Balıkçılık, sadece bir meslek değil, aynı zamanda bir tutku, bir yaşam biçimidir. Özellikle deniz kenti olan bölgelerde yaşayanlar için balıkçılık, yaz mevsiminin getirdiği bereketli günlerin habercisidir. Türkiye'nin birçok yerinde balıkçılar, yeni sezon için gün sayarken, midye, hamsi, palamut derken denizlerin sunduğu zenginlikleri keşfetmek için hazırlık yapıyor. 'Vira bismillah' diyerek sezonu açma geleneği, denizle iç içe yaşayanların bir araya gelmesini sağlıyor. Bu yazımızda, balıkçıların yeni sezon hazırlıklarını, yaşadıkları zorlukları ve balıkçılığın Türkiye ekonomisindeki yerini ele alacağız.
Yeni balık sezonu, her yıl olduğu gibi 1 Eylül’de başlıyor. Ancak bu tarihe yaklaşırken, balıkçılar hazırlıklarını şimdiden tamamlamaya çalışıyor. Teknelerine bakım yaparak, ağlarını kontrol eden balıkçılar, denize açılacakları gün için büyük bir heyecan içinde. Birçok balıkçı, sezonun ilk günlerinde uzun süre beklemek zorunda kaldıkları için, sabahın erken saatlerinde limanda yerlerini alıyor. 2023 sezonunda hedeflenen gelir, geçmiş yıllara göre daha yüksek. Çünkü denizlerimiz her zaman sunduğu zenginliklerle dolu. Ancak, balıkçılar bu yılın zorluklarına da hazırlıklı olmak zorundalar.
Balıkçılık sektöründeki en büyük sorunlar arasında balık popülasyonundaki azalma ve deniz kirliliği yer alıyor. Özellikle son yıllarda, iklim değişikliği ve insan etkisi altında denizlerin ekosisteminin zarar gördüğünü söylemek mümkündür. Balıkçılar, avladıkları balıkların sayısını artırmak için sürdürülebilir balıkçılığa yönelik uygulamaları benimsemek zorundalar. Bu bağlamda, balıkçılar; yasa dışı avlanmalara karşı mücadele ederken, belirlenen avlanma dönemlerine de riayet etmek durumundalar. Eğer bu önlemler alınmazsa, denizlerdeki zenginliklerin kısa süre içinde tükeneceğinden endişe ediyorlar.

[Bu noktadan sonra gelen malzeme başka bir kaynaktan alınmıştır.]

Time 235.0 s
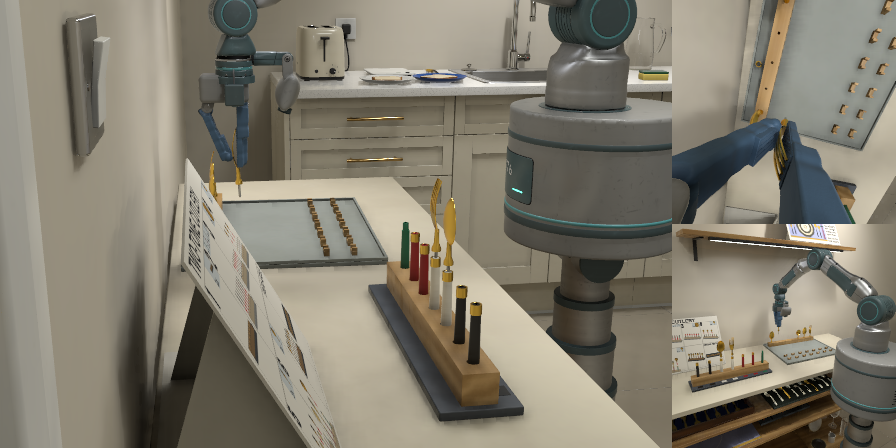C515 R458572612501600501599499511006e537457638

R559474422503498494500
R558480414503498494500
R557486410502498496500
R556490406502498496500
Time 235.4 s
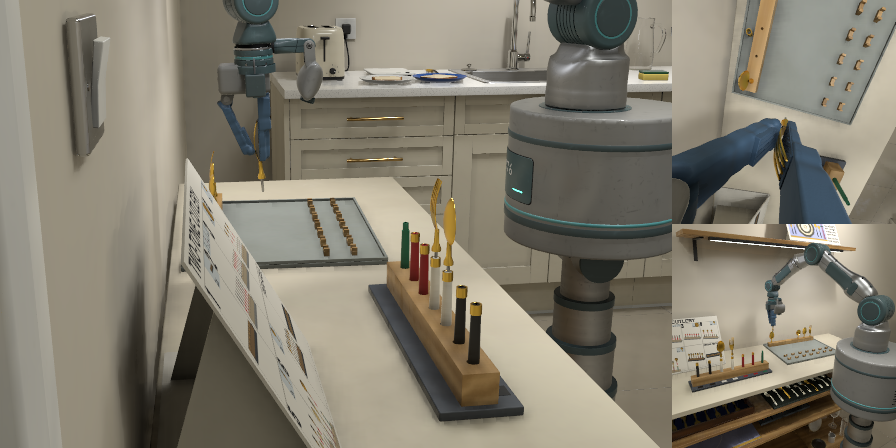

Bunun yanında, Türkiye'nin birçok bölgesinde yapılan balıkçılıkta, deniz kirliliği de önemli bir sorun haline geldi. Industrial atıklar ve plastik kirliliği, deniz canlılarının yaşam alanlarını tehdit ediyor. Balıkçılar, bu sorunların üstesinden gelmek için denizlerin temiz tutulması gerektiğine dikkat çekiyorlar. Yerel balıkçılar, çevre dernekleriyle ortak projeler geliştirerek, deniz temizlik kampanyalarına katılmakta ve farkındalığı artırmaya çalışmaktadırlar.
Yeni sezon, balıkçılar açısından bir yenilenme süreci olmanın yanı sıra, aynı zamanda balık üretiminin artırılması ve denizlerin korunması adına da önemli bir fırsat sunmaktadır. Balıkçılar, sağlam bir dayanışma ile bu zorlukların üstesinden gelebileceklerine inanıyorlar. Sadece bu yıl değil, her yıl 'vira bismillah' diyerek sezonu açmanın yanı sıra, bu süre zarfında denizlerin korunması gerekliliğini de unutmamak gerekiyor.
Balıkçılığın ekonomiye katkısı ise çok büyük. Tarım ve Orman Bakanlığı'nın 2022 verilerine göre, Türkiye genelinde balıkçılık sektörü, ülke ekonomisine yılda birkaç milyar dolarlık katkı sağlıyor. Bu da balık sektörünü, ülkemizin önemli ekonomik kaynaklarından biri haline getiriyor. 2023 sezonunda, balıkçılar hem sağlıklı beslenmeyi teşvik edecek hem de sürdürülebilir bir yöntemle denizlerden zenginlik temin etmeye çalışacaklar.
Sonuç olarak, 2023 balıkçılık sezonu, hem denizlerimizdeki zenginlikleri koruyup hem de ekonomik katkıyı artırmak adına bir fırsat sunuyor. Balıkçılar, 'vira bismillah' diyerek sezonu açacakları gün için sabırsızlanırken, aynı zamanda denizlerin korunması ve sürdürülebilir balıkçılığın önemini de unutmamalıdırlar. Bu yıl, balıkçılığın geleceği adına atılacak adımlar, sadece balıkçıları değil, aynı zamanda tüm ülkemizi etkileyecek.